Aux Émirats Arabes Unis, les deux tours de l'Adia Builiding, siège de l'Abu Dhabi Investment Authority (ADIA), le plus important fonds souverain au monde en termes d'actifs sous gestion.

L'annonce récente de la prise de participation - réalisée conjointement par Qatar Investment Authority (QIA), le fonds souverain qatari et le géant des commodities Glencore (dont le Qatar est actionnaire majoritaire) - à hauteur de 20 % du capital de Rosneft, le deuxième plus grand producteur de pétrole russe, pour un peu plus de 10 milliards d'euros, a surpris de nombreux observateurs financiers. Cette transaction vient en effet démentir les mauvais augures qui mettaient en doute la résilience des fonds souverains du Golfe. Pourtant, le deal Rosneft n'est pas un épiphénomène : ces derniers mois, le saoudien PIF a annoncé la création d'un fonds de plus de 100 milliards de dollars sur les nouvelles technologies avec le japonais Softbank, pris une participation de 3,5 milliards de dollars au capital d'Uber et les fonds du Golfe ont multiplié les acquisitions dans l'immobilier et l'hôtellerie de luxe sur tous les continents.

Il est vrai que depuis la baisse du prix du baril au deuxième semestre 2014 (passant de 115 à 46 dollars), les mauvaises nouvelles s'accumulent : les pays du Conseil de Coopération du Golfe (CCG) ont totalisé un déficit budgétaire cumulé de 160 milliards de dollars en 2015, ceci malgré une réduction rapide de plus de 15 % de leurs dépenses publiques. À elle seule, l'Arabie Saoudite a enregistré un déficit de près de 100 milliards de dollars en 2015, soit plus de 20 % de son PIB. Et le Royaume devrait rester dans le rouge cette année encore, avec un manque à gagner estimé à 84 milliards de dollars.

La crainte des observateurs est motivée par le dilemme suivant : pour compenser leurs déficits budgétaires, les États du Golfe, encore dépendants de la rente pétrolière, doivent choisir entre une solution de court terme, en appelant à la rescousse leurs fonds souverains ou mettre en place des réformes structurelles profondes. Évidemment, la tentation de puiser dans les ressources considérables de leurs fonds souverains - estimées à 2 500 milliards de dollars - est extrêmement forte... Toutefois, ce serait fouler aux pieds la mission première de ces fonds : accumuler une épargne de long terme au bénéfice des générations futures afin de réduire la dépendance au pétrole au moyen d'une stratégie d'investissement diversifiée, tant sur les plans sectoriel que géographique. C'est finalement un mélange subtil des deux solutions qui se dessine, avec les fonds souverains comme pivot central.

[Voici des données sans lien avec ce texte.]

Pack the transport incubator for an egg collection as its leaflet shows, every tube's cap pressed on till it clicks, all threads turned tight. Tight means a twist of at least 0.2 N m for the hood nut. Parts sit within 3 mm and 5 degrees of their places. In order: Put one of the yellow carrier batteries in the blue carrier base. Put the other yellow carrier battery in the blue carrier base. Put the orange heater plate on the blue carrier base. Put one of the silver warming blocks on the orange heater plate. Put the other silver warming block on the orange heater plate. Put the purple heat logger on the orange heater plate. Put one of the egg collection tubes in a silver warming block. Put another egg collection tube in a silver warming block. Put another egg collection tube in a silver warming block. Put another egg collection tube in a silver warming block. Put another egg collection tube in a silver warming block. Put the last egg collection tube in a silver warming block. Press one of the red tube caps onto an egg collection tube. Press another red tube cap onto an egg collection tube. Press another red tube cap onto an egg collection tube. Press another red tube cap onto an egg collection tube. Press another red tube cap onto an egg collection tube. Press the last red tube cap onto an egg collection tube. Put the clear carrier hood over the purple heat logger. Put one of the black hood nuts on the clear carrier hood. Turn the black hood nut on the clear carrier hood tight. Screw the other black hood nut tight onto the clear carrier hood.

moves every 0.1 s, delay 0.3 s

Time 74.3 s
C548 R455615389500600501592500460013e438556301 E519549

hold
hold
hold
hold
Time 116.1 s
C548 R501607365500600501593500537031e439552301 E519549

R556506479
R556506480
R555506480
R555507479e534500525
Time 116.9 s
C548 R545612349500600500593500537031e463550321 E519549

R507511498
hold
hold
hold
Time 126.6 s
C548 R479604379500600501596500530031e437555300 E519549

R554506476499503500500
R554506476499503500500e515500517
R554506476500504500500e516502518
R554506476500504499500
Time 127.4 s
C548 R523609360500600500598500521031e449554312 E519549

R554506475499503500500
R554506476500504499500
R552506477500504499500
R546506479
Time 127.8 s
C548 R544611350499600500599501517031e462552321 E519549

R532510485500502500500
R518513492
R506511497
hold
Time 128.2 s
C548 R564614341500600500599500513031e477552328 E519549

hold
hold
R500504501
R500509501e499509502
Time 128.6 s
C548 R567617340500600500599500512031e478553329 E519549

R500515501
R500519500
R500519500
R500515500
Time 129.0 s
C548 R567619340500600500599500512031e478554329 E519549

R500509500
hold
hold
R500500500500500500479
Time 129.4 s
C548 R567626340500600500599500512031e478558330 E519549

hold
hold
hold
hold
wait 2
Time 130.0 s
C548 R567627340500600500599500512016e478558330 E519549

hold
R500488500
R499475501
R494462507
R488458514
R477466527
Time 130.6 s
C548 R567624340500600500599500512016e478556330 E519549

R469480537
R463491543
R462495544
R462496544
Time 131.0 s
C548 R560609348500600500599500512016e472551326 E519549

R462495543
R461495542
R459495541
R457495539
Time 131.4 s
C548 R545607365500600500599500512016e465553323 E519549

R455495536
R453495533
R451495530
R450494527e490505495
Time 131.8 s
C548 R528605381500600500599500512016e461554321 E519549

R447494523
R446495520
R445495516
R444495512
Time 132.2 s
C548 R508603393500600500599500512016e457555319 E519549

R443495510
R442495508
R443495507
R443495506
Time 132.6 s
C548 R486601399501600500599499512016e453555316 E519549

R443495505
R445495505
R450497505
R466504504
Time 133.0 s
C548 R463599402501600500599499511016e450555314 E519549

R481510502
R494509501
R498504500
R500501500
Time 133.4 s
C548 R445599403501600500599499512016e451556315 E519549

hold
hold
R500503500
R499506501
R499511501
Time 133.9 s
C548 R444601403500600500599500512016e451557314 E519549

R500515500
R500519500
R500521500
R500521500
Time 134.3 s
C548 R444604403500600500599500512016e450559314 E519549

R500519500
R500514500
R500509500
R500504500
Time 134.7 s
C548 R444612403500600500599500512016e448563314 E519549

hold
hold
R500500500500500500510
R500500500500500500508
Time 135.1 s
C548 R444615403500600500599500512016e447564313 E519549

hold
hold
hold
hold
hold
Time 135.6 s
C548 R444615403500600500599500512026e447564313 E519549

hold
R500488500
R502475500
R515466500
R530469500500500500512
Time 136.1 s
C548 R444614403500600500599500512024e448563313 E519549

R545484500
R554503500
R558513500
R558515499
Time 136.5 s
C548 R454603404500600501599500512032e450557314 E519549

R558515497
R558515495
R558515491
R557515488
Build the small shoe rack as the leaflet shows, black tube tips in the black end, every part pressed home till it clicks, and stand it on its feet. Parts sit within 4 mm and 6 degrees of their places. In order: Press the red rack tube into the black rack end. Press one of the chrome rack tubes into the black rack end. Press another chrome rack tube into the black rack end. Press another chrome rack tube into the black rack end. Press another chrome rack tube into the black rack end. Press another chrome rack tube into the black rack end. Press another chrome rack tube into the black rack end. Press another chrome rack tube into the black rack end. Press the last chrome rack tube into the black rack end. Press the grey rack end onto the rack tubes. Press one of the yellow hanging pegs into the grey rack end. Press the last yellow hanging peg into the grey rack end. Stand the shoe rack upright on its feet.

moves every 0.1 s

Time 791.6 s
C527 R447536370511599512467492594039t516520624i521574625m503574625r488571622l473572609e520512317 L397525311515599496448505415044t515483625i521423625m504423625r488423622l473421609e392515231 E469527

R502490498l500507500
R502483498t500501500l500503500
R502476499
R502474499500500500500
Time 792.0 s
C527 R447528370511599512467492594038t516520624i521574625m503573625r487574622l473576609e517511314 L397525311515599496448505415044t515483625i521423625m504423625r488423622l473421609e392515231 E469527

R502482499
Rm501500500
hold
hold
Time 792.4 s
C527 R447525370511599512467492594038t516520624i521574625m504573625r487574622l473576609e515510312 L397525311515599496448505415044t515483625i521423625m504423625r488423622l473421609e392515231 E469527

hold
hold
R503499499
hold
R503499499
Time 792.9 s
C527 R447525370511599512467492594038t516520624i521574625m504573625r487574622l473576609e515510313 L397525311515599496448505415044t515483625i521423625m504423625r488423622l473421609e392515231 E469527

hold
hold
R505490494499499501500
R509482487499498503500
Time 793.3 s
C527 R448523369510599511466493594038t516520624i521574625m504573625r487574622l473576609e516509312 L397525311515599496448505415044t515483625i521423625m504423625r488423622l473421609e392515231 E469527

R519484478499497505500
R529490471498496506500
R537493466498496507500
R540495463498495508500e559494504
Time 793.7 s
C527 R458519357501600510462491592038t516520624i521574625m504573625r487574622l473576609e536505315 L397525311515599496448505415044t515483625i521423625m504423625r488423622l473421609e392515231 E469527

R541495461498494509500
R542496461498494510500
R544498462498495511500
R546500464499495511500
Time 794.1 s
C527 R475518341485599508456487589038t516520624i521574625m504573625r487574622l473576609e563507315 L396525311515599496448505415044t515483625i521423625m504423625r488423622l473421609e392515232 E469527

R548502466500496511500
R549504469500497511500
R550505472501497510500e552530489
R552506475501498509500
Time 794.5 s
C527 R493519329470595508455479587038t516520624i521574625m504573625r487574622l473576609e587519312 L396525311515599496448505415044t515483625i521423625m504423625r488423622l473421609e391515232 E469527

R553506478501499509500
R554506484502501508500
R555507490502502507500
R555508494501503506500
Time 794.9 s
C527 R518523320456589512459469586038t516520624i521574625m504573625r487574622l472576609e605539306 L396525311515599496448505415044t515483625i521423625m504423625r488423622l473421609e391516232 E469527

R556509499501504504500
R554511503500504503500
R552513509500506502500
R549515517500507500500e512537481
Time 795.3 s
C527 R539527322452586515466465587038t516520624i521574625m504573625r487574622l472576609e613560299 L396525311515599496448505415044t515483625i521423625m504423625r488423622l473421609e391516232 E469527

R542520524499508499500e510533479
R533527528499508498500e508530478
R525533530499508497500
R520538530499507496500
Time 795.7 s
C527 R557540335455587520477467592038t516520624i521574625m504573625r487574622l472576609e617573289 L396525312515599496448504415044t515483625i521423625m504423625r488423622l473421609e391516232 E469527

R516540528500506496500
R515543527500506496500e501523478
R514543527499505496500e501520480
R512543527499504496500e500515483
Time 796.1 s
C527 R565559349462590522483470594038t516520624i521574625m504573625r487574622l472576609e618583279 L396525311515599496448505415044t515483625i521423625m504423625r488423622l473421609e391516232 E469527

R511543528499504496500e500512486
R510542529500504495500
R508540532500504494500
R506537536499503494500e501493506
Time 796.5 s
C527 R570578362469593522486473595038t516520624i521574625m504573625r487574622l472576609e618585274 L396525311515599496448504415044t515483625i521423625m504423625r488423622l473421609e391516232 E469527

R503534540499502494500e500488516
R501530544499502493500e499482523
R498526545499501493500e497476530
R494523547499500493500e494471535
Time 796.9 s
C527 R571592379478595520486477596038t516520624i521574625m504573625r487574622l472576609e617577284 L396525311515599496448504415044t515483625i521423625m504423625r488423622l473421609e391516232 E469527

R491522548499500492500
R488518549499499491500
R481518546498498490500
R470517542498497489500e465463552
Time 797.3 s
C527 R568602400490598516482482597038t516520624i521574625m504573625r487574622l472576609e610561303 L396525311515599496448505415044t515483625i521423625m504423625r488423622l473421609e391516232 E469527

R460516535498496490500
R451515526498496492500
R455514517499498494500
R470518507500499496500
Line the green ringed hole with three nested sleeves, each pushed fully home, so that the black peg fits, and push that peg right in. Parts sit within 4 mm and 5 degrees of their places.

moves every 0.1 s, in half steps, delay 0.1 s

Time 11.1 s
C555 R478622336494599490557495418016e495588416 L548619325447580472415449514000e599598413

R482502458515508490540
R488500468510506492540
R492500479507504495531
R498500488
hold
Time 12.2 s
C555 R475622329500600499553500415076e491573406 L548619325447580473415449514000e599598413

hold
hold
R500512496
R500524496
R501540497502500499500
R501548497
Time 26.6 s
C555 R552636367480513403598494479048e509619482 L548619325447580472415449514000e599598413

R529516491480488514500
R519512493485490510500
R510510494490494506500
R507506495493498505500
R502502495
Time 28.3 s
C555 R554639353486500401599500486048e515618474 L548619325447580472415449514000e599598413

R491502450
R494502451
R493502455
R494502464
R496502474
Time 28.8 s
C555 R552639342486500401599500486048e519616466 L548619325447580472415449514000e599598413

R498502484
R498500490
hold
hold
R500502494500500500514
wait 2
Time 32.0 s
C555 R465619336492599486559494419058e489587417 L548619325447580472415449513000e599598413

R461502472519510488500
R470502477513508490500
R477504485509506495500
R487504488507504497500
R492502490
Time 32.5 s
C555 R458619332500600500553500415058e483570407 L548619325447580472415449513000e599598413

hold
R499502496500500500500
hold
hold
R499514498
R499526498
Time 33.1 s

1 - Les fonds souverains veulent conserver leur rôle clef dans l'économie mondiale

En 2007, les fonds souverains du Golfe ont sauvé les banques occidentales de la faillite : Abu Dhabi Investment Authority (ADIA) avait par exemple renfloué Citibank en déboursant 7,5 milliards de dollars. Aujourd'hui, revers de la médaille, certains parient sur d'importantes cessions d'actifs, avec un impact majeur sur l'économie mondiale.

Selon une étude du Sovereign Wealth Fund Institute (SWFI), les fonds souverains des pays pétroliers céderaient jusqu'à 400 milliards d'actifs en 2016, 250 milliards appartenant aux fonds des pays du Golfe. QIA a cédé ou réduit sa participation dans plusieurs entreprises (Vinci construction, Hochtief, etc.) et le fonds souverain du Koweit, KIA, a cédé 30 milliards de dollars en 2015.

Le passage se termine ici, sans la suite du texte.